Given the slow revenue growth, a group of activist investors called on the company - valued at around $150 billion at the time - to stop burning money like a startup and to increase margins to the level of Adobe Inc. and Oracle Corp. Many believed that highly visible marketing initiatives, such as the Dreamforce conference in San Francisco, were the source of Salesforce's excessive spending.
In reality, the biggest problem was the compensation for the massive team of salesmen. In addition to the largest layoffs of all time, Salesforce has been working to bundle its products and sell them through new channels such as the cloud unit of Amazon.com Inc., Amazon Web Services, and self-service pages to spend less on commissions. Workday Inc. and HubSpot Inc. also discussed reducing sales and marketing costs. This line of costs is often the largest for enterprise technology companies that rely on armies of sales representatives to explain why their peculiar products are necessary.
Many companies hired research and development talents from abroad on the development side to pay lower salaries. ServiceNow Inc., Appian Corp., PTC Inc., and LiveRamp Holdings Inc. each spoke about cost savings through hiring developers in India. C3.ai Inc. spoke about higher margins through a new research center in Guadalajara, Mexico, while Box mentioned hiring more engineers in Poland.

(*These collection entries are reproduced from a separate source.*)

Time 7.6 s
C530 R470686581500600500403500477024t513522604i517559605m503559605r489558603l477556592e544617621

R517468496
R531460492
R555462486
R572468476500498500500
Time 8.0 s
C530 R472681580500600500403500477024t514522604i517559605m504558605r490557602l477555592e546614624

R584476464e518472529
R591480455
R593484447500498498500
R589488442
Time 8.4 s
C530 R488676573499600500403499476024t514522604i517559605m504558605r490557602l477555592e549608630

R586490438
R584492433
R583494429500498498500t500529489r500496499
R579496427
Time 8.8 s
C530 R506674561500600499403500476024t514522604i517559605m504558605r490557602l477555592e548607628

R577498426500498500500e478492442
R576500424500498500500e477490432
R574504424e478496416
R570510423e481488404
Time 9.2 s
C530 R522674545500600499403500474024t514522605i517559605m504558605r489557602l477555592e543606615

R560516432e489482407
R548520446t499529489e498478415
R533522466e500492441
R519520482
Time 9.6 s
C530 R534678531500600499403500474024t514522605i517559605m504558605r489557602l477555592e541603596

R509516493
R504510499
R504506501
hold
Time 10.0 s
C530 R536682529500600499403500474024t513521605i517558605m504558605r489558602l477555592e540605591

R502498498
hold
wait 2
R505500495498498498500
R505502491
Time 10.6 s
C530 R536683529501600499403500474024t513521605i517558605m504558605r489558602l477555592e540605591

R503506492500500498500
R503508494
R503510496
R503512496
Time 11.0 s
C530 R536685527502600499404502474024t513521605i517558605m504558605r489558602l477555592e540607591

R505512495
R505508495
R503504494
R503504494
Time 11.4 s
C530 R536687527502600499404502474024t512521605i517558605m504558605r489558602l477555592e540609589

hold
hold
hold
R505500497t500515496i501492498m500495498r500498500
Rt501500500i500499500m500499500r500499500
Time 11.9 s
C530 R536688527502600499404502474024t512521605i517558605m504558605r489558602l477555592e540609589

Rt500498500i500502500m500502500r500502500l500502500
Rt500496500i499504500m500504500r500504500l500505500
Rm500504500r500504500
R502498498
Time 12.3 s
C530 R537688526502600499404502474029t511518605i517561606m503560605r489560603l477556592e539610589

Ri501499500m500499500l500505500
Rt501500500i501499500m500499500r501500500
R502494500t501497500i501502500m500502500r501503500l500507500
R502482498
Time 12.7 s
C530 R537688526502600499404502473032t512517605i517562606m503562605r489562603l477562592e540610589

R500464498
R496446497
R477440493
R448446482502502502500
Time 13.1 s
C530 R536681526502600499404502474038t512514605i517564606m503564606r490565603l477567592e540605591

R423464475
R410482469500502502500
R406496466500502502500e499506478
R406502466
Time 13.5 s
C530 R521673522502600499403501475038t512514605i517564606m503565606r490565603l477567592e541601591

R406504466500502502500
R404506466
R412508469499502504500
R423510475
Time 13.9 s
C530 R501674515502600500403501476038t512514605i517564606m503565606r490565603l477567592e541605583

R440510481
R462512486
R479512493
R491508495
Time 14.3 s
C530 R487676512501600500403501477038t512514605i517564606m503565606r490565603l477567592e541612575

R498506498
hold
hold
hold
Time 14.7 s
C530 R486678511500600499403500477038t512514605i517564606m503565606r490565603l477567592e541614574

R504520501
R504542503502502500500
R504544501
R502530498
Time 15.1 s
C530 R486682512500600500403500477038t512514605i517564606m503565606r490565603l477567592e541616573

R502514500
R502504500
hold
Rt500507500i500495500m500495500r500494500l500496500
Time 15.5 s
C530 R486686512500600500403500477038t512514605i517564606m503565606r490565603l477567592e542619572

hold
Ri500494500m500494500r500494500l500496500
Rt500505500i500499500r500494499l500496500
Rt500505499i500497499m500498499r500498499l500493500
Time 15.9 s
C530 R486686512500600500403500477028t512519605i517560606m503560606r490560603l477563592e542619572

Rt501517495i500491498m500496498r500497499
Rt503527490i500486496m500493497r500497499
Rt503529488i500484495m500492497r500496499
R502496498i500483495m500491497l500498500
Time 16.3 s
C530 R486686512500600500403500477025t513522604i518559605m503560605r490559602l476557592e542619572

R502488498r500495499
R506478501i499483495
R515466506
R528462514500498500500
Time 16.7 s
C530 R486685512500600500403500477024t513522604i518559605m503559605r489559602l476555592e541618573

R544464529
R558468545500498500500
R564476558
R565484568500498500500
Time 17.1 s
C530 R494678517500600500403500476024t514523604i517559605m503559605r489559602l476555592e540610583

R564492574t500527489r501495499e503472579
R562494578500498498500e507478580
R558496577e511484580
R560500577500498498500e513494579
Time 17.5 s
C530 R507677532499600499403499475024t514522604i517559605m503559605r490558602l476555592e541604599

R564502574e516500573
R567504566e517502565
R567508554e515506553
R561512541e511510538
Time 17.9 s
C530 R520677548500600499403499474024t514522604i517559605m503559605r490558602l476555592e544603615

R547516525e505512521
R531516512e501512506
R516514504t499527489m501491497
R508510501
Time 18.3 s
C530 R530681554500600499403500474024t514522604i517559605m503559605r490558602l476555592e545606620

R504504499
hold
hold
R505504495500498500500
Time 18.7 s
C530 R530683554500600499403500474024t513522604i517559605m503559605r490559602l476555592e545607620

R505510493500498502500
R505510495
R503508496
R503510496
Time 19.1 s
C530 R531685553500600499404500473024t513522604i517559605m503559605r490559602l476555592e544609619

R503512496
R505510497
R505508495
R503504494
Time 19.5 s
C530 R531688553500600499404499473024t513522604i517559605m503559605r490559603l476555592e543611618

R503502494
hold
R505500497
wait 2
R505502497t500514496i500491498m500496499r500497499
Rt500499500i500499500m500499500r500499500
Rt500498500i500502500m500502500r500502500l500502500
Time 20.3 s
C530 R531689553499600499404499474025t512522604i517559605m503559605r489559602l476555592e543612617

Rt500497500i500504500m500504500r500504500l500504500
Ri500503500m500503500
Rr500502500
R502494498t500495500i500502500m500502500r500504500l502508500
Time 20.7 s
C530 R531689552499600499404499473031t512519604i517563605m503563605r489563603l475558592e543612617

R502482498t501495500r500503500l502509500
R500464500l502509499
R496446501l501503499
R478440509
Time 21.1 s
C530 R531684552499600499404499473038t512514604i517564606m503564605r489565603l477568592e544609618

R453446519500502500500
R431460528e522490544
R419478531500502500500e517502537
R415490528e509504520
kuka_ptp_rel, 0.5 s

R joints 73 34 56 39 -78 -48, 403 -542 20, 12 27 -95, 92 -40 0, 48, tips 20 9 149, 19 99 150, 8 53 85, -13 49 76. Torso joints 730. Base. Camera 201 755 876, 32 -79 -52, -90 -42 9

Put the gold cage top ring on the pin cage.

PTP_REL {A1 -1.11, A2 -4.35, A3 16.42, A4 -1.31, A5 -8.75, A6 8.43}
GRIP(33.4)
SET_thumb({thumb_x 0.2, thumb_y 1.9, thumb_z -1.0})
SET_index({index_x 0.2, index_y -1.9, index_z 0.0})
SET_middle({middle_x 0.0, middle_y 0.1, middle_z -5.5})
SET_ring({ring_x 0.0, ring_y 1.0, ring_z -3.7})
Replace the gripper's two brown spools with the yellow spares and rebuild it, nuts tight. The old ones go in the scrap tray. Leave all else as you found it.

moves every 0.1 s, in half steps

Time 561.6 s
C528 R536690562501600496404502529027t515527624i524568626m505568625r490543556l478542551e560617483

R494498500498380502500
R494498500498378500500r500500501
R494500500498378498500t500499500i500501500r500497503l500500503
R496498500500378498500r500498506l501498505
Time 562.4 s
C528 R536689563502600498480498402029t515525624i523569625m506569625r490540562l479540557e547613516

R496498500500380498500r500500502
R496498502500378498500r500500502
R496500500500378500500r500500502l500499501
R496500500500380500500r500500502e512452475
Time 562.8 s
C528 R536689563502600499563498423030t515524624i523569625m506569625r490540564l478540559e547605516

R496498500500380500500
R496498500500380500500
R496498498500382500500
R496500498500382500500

The changes led to an increase in margins for many companies that had previously paid little attention to this metric. According to Rishi Jaluria, an analyst at RBC Capital Markets, the iShares software ETF, which is often seen as an industry benchmark, has risen by about 60% this year, mainly due to higher profits and excitement surrounding generative artificial intelligence. For the future, the question arises as to whether some companies have invested enough in new growth drivers to increase their margins and may suffer from a lack of growth in the future, according to Jaluria.
Companies like Microsoft Corp. and Adobe, mature companies with already high profitability, stated that they are investing heavily in new artificial intelligence capabilities and have managed to maintain their margins. Microsoft invested $13 billion in OpenAI, the manufacturer of ChatGPT. Speculative bets were abandoned in the name of major growth drivers - Adobe put its competing product XD on ice, while Microsoft downsized the teams behind hardware devices like augmented reality glasses.
"We really focus on ensuring that every dollar we spend goes back to the priorities we have discussed, namely leadership in the commercial cloud and leadership in artificial intelligence," said Amy Hood, Chief Financial Officer of Microsoft, during an earnings conference in October.
A remarkable exception to this trend was Oracle, whose margins have decreased while the company built its cloud infrastructure services and integrated the acquired company for electronic health records, Cerner. CEO Safra Catz is working to shift the legacy software business to the cloud and bring profitability to "Oracle level". The struggle in the tech industry this year has hit start-ups particularly hard, as these new and often unprofitable companies could become giants for enterprises in the future.
An unprecedented number of them collapsed in 2023, partially due to difficulties in raising funds, as shown by data from investment management company Carta Inc. Some sold at fire-sale prices. Video-conferencing start-up Loom had two rounds of layoffs and was sold to Atlassian Corp. in October for $975 million – significantly less than its previous valuation of $1.53 billion.
Many on Wall Street expect IT spending to increase in the coming year as interest rates decline and demand for artificial intelligence continues to grow. The focus on profits this year has altered the mindset of many company leadership teams, but it is possible that the pendulum could swing back towards growth-at-any-cost, according to RBC analyst Jaluria. "In two years, we could find ourselves back in a growth-at-any-cost cycle."